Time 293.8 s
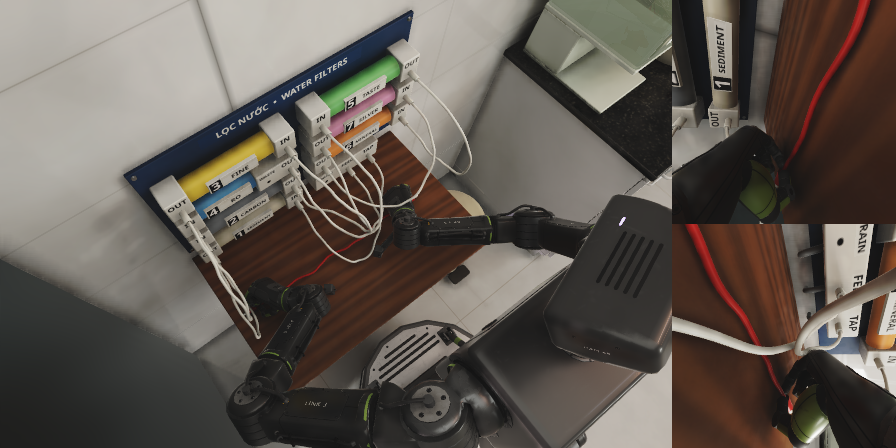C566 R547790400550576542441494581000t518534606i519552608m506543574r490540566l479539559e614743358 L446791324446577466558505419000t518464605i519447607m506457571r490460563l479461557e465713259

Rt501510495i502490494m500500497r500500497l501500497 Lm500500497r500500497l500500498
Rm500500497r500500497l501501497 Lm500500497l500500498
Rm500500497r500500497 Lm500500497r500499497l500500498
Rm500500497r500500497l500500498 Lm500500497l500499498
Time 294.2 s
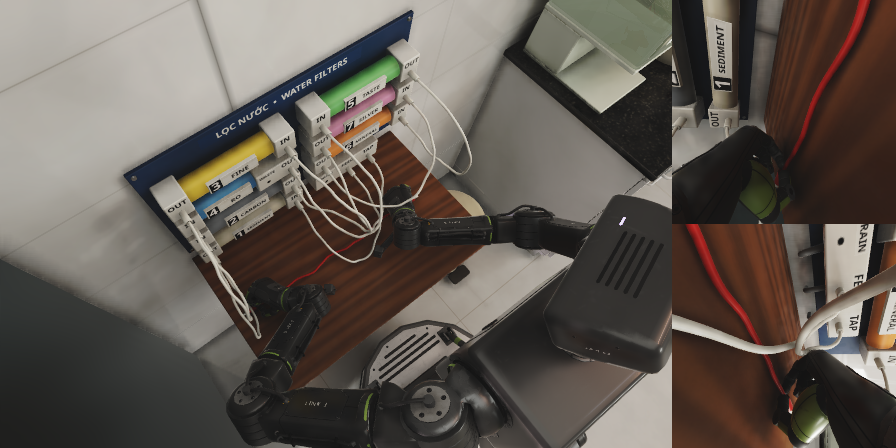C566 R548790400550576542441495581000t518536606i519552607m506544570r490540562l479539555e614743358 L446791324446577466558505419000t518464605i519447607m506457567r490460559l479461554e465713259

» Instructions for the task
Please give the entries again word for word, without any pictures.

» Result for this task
Time 293.8 s
C566 R547790400550576542441494581000t518534606i519552608m506543574r490540566l479539559e614743358 L446791324446577466558505419000t518464605i519447607m506457571r490460563l479461557e465713259

Rt501510495i502490494m500500497r500500497l501500497 Lm500500497r500500497l500500498
Rm500500497r500500497l501501497 Lm500500497l500500498
Rm500500497r500500497 Lm500500497r500499497l500500498
Rm500500497r500500497l500500498 Lm500500497l500499498
Time 294.2 s
C566 R548790400550576542441495581000t518536606i519552607m506544570r490540562l479539555e614743358 L446791324446577466558505419000t518464605i519447607m506457567r490460559l479461554e465713259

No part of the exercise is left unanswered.